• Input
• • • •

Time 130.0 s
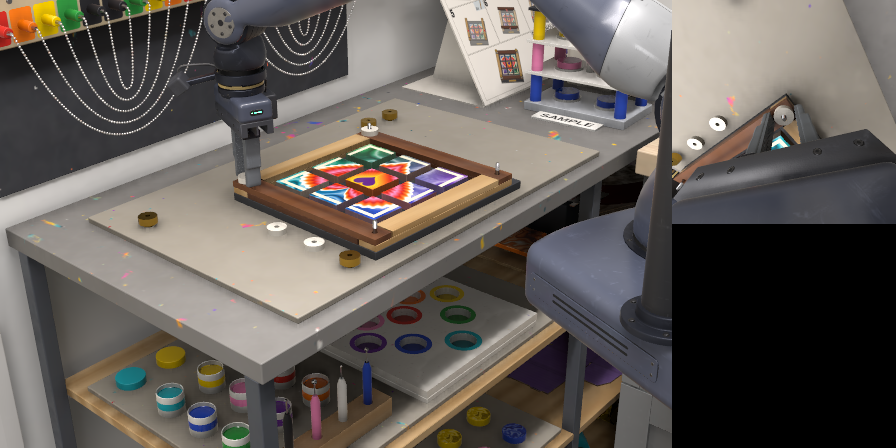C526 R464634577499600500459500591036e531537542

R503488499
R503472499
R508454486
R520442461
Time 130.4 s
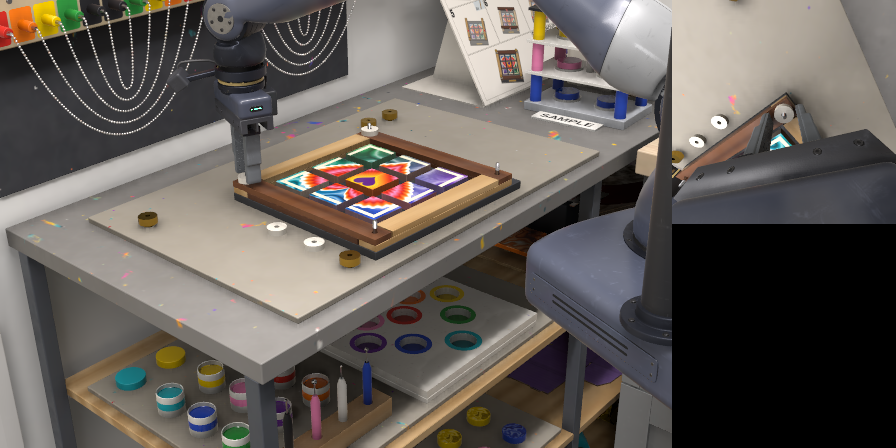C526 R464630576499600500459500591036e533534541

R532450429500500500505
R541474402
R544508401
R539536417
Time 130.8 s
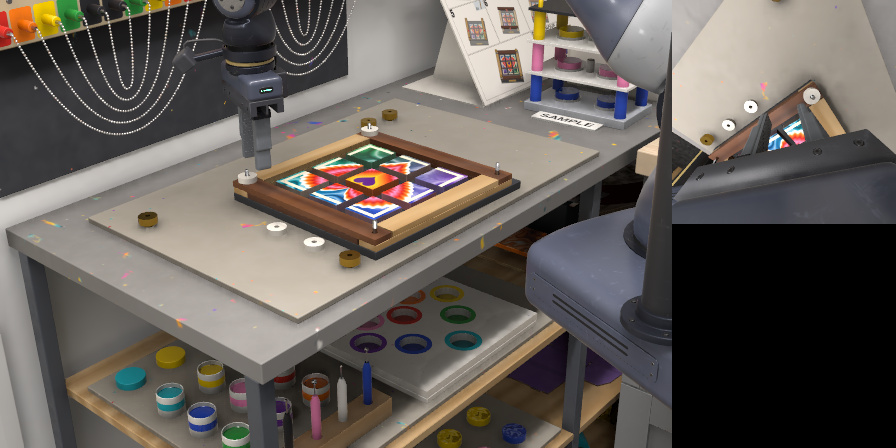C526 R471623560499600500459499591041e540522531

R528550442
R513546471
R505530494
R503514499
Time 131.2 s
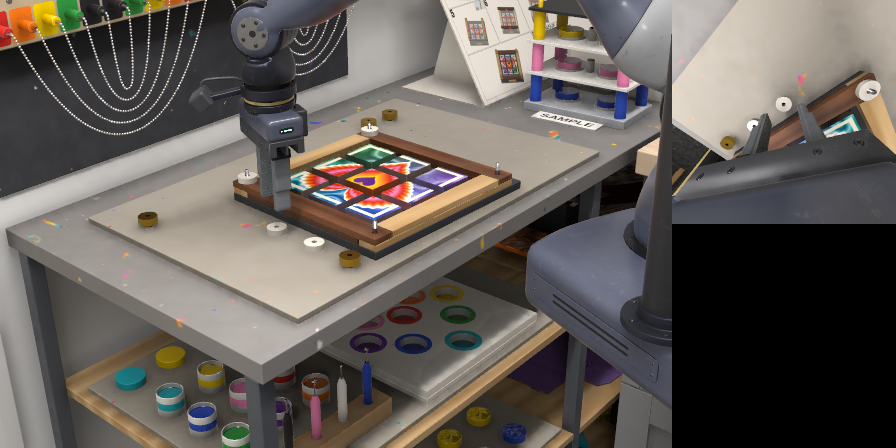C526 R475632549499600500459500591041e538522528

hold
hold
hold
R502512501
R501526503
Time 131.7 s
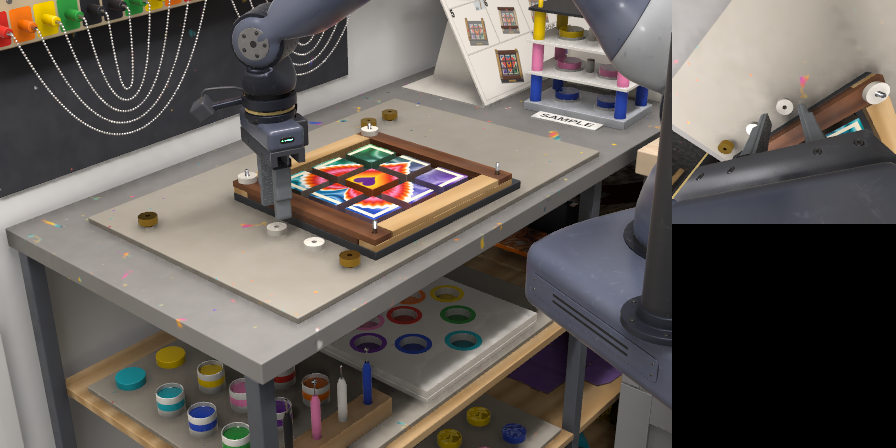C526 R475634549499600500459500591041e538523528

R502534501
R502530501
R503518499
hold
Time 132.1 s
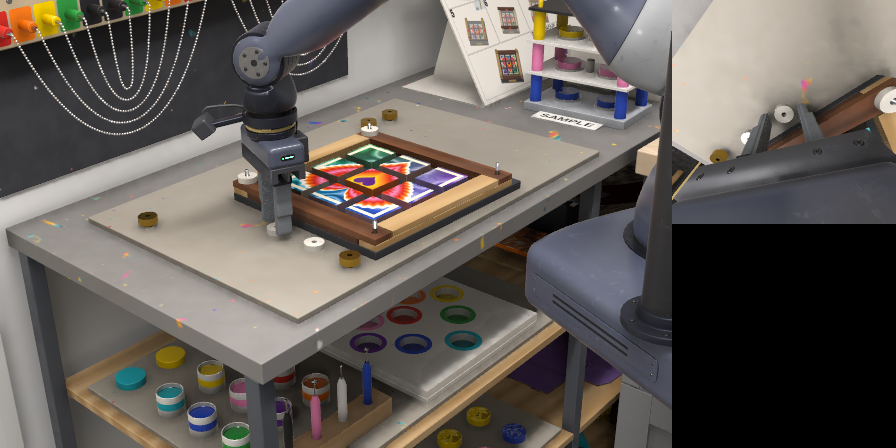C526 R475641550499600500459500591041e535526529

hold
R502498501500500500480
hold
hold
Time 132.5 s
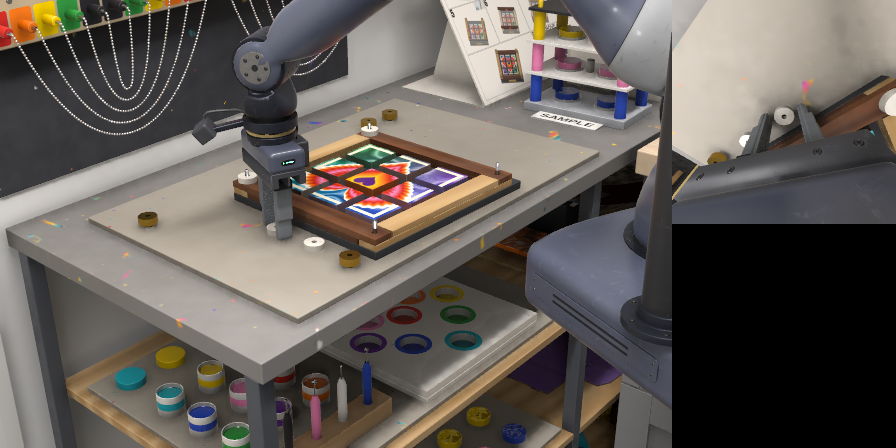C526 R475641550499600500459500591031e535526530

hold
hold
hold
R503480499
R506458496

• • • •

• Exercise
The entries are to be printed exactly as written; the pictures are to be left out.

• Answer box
Time 130.0 s
C526 R464634577499600500459500591036e531537542

R503488499
R503472499
R508454486
R520442461
Time 130.4 s
C526 R464630576499600500459500591036e533534541

R532450429500500500505
R541474402
R544508401
R539536417
Time 130.8 s
C526 R471623560499600500459499591041e540522531

R528550442
R513546471
R505530494
R503514499
Time 131.2 s
C526 R475632549499600500459500591041e538522528

hold
hold
hold
R502512501
R501526503
Time 131.7 s
C526 R475634549499600500459500591041e538523528

R502534501
R502530501
R503518499
hold
Time 132.1 s
C526 R475641550499600500459500591041e535526529

hold
R502498501500500500480
hold
hold
Time 132.5 s
C526 R475641550499600500459500591031e535526530

hold
hold
hold
R503480499
R506458496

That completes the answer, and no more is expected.